Step 1 - Creation of split script

This is a one time activity and has already been done in this repo. If BOSH Splitter is desired in other deployment repos simply copy it and place it into the bin/ folder and make it executable.

A few notes about its execution:

  • It requires command line parameters to be passed to it. See the Makefile as an example.
  • A temporary folder and yml files will be created in <site>/<env>/scripts and is removed at the end of the script execution. If the script errors out these files may be left behind and can be ignored as they will be removed on the next successful execution of the script.
  • manifest.yml is used as the source of the split and should be updated before running BOSH Splitter.
  • The script takes the list of jobs to split out of the manifest.yml as command line arguments.
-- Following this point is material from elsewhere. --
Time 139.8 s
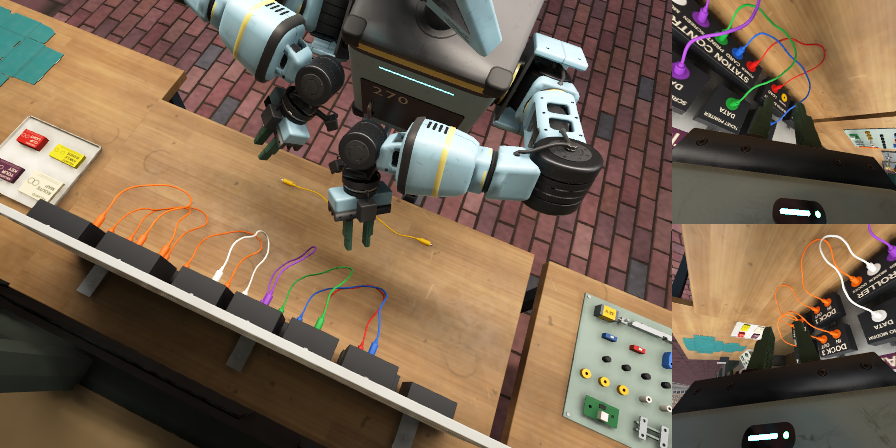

Each job specified will have its own deployment manifest file created.
  • When BOSH Splitter is executed the following files are created in the manifests/ folder:
    • core.yml - Is the manifest.yml with the jobs specified on the command line removed. It preserves the deployment name in manifest.yml
    • split_{job_name}.yml - This is the manifest.yml with all but a single job removed. The job name is appended to the deployment name in manifest.yml so when BOSH deployed a new deployment is created.

Step 2 - Modify Makefile

This step needs to be performed for each environment where BOSH Splitter will be used. Modify the Makefile and add a space delimited list of job names you would like stripped out of manifest.yml into their own deployment manifest files. A split task also needs to be added. In the useast1/prod folder a small Makefile already exists which can be modified to your own needs.

...
SPLIT_JOBS := "runner_z1 runner_z2"
...
split:
	@../../bin/split "$(BUILD_SITE)" "$(BUILD_ENV)" "$(TO)" "$(SPLIT_JOBS)"
...

Step 3 - Site Level Networking Changes

The networking groups need to be split. One new networking group needs to be added for each job which is being split out. Each network cannot overlap the available range of floating ips.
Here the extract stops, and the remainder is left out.